It was an honor to be invited to share about my journey of faith during Maranatha’s chapel last week. I was molded by, and continue to grow through, women of the faith who surround me. Janitors, seamstresses, housekeepers, and homemakers were the practical theologians that shaped me. My journey of faith uniquely allows me to navigate the theology of White evangelicalism along with what Cuban American theologian, Kat Armas, calls an abuelita faith. I have learned from women on the margins about wisdom, persistence, and strength. The way I view Scripture, what it means to know God, and the entirety of my identity is influenced by many factors which reveal new aspects of the Image of God. I do not possess a lofty philosophy on Christian identity formation, but rather an abuelita faith that continuously shapes my relationship with Christ and ultimately impacts my journey of discovering the fullness of the Kingdom of God.
As a young child, my grandmother (or “mami”) played a pivotal role in raising my brother and I. She shaped my spirituality. During hard seasons in my family, my Mami would have us march around the house singing praises because her faith assured her that our hardships would crumble like the walls of Jericho. So my brother and I took up tambourines and sang “Alabaré, Alabaré, Alabaré a mi Señor,” and processed around the perimeter of the house. My theology was not born out of paper commentaries, but of abuelita faith. After attending private Christian school for the majority of my education, I am no longer the same Latina girl from the inner city, but will also never fully be a part of the dominant culture. I became what theologian and artist Makoto Fujimura describes as a mearcstapa, a “border-walker” or “border-stalker”. Fujimura describes border-stalkers in his book, Culture Care, as "individuals who lived on the edges of their groups, going in and out of them, sometimes bringing back news to the tribe.”

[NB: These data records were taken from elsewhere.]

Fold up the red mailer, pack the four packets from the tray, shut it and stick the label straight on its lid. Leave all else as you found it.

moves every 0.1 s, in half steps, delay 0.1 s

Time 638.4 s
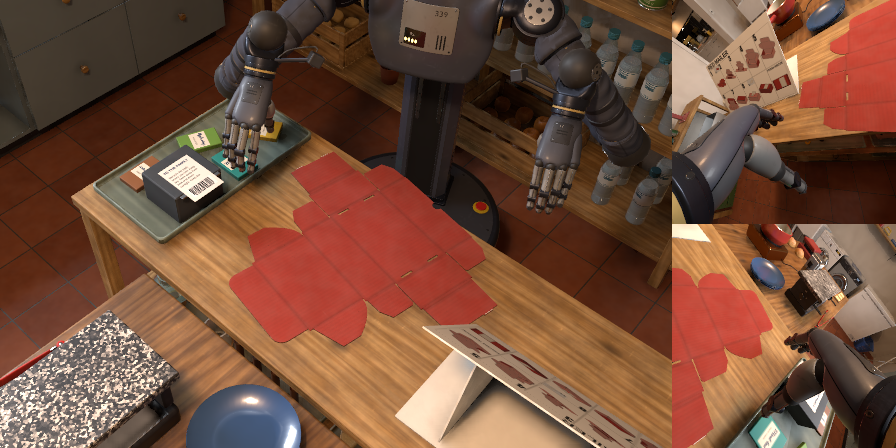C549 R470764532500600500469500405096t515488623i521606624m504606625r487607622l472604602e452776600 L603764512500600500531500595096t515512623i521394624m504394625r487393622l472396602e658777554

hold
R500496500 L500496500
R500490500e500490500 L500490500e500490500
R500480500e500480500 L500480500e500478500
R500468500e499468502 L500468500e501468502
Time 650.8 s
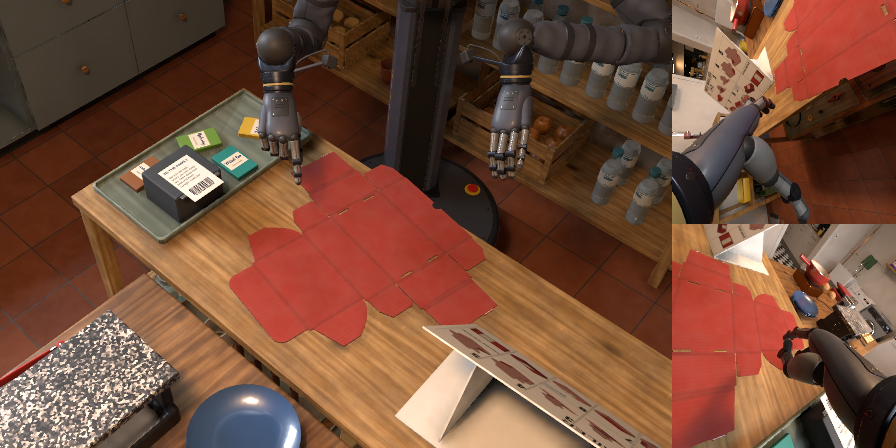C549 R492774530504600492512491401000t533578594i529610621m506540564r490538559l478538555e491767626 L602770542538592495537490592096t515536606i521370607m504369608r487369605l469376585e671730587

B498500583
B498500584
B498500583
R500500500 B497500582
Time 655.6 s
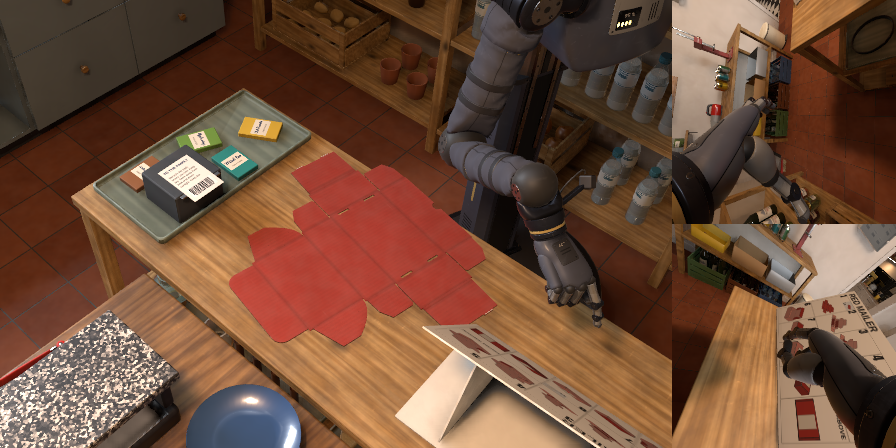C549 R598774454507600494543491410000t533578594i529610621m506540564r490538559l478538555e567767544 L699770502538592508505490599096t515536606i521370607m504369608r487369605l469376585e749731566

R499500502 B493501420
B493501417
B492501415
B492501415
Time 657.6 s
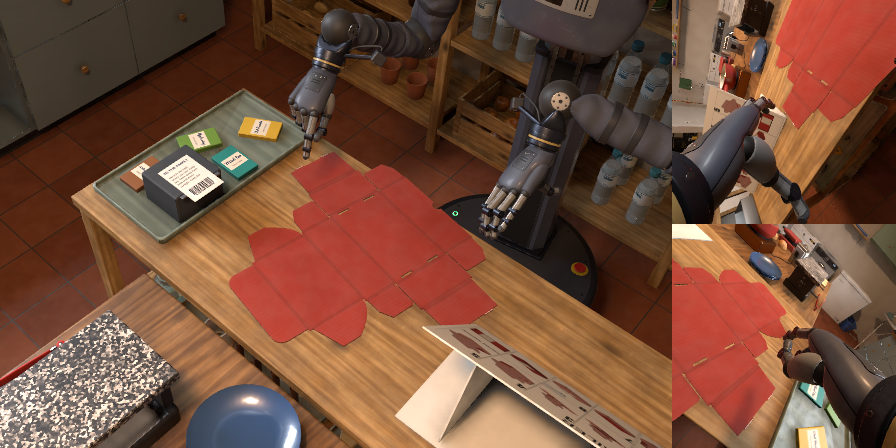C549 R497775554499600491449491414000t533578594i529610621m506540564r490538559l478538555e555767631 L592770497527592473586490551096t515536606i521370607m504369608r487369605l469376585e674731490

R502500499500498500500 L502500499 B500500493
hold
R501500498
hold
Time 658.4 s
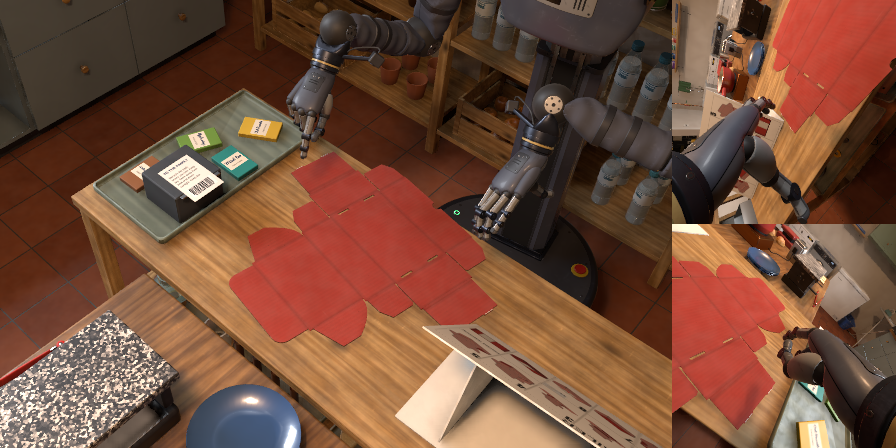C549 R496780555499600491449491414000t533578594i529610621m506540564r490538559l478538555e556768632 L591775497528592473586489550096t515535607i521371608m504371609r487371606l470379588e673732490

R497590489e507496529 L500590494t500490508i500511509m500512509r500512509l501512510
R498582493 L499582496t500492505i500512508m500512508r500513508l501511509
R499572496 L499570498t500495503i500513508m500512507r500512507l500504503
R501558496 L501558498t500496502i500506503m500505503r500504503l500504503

Today, I share the message to young people in my care that I wish I heard during one of my twelve years of forced chapels. I tell them that their ethnic background is part of the Image of God. That their abuelitas, grandmas, tias, and aunties are beautiful reflections of the Imago Dei. I remind them that their journey in navigating the difficulties as a minority and a truth-teller within a dominant culture is a righteous act of resistance. All these border-stalkers usher a more authentic version of the Kingdom of Heaven. Their cultural and ethnic identity, as well as their experiences, are inseparable from the grandeur of the Creator. Adding onto Dr. Layton’s classroom liturgy, they are beloved children of the King on High in all their Latinoness, Blackness, Asianness, Middle Easterners, and biracialism. They are of infinite value and worth and they are called to be a part of God's story of belonging.